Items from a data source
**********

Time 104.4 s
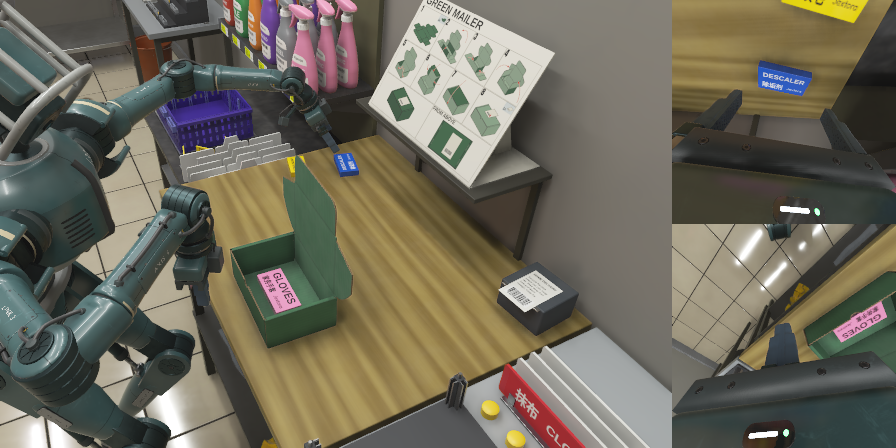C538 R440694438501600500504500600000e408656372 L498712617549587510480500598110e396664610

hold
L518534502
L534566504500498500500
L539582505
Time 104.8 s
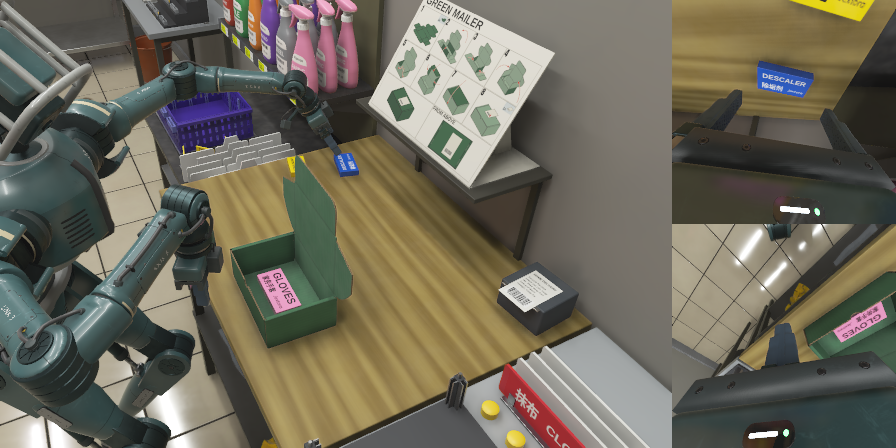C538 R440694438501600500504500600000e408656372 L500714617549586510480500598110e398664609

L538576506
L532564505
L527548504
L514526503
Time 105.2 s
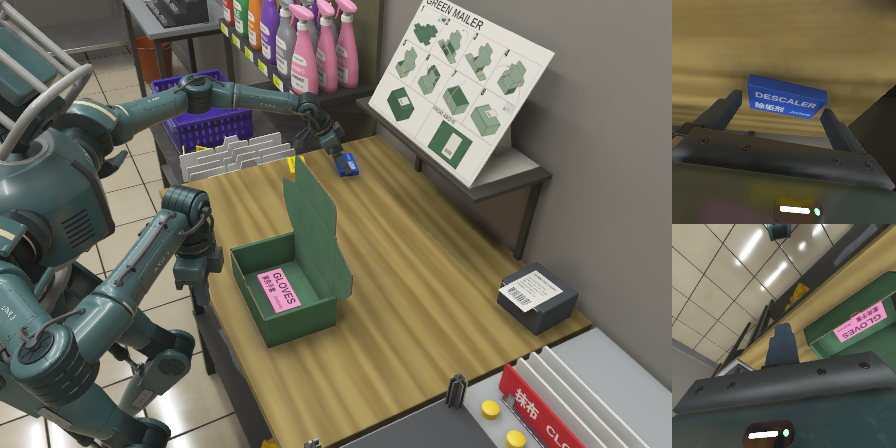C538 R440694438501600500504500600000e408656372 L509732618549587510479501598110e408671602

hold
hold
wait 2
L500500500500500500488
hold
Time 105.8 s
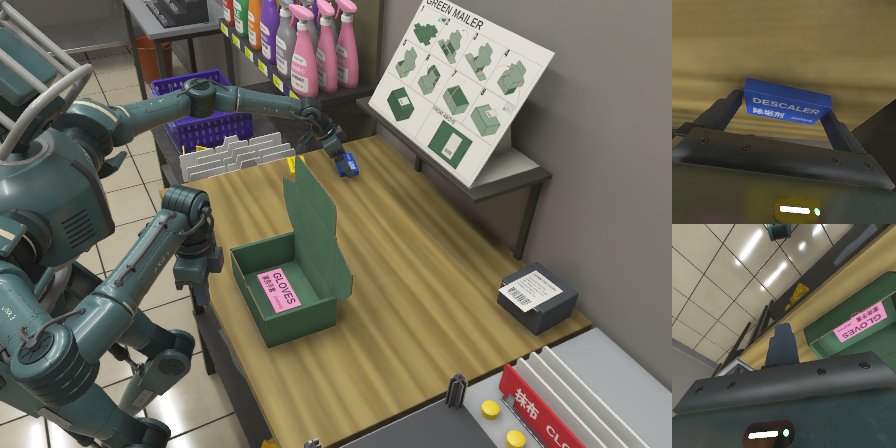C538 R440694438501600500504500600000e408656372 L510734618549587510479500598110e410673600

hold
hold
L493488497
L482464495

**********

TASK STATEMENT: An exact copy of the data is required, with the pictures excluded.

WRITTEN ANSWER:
Time 104.4 s
C538 R440694438501600500504500600000e408656372 L498712617549587510480500598110e396664610

hold
L518534502
L534566504500498500500
L539582505
Time 104.8 s
C538 R440694438501600500504500600000e408656372 L500714617549586510480500598110e398664609

L538576506
L532564505
L527548504
L514526503
Time 105.2 s
C538 R440694438501600500504500600000e408656372 L509732618549587510479501598110e408671602

hold
hold
wait 2
L500500500500500500488
hold
Time 105.8 s
C538 R440694438501600500504500600000e408656372 L510734618549587510479500598110e410673600

hold
hold
L493488497
L482464495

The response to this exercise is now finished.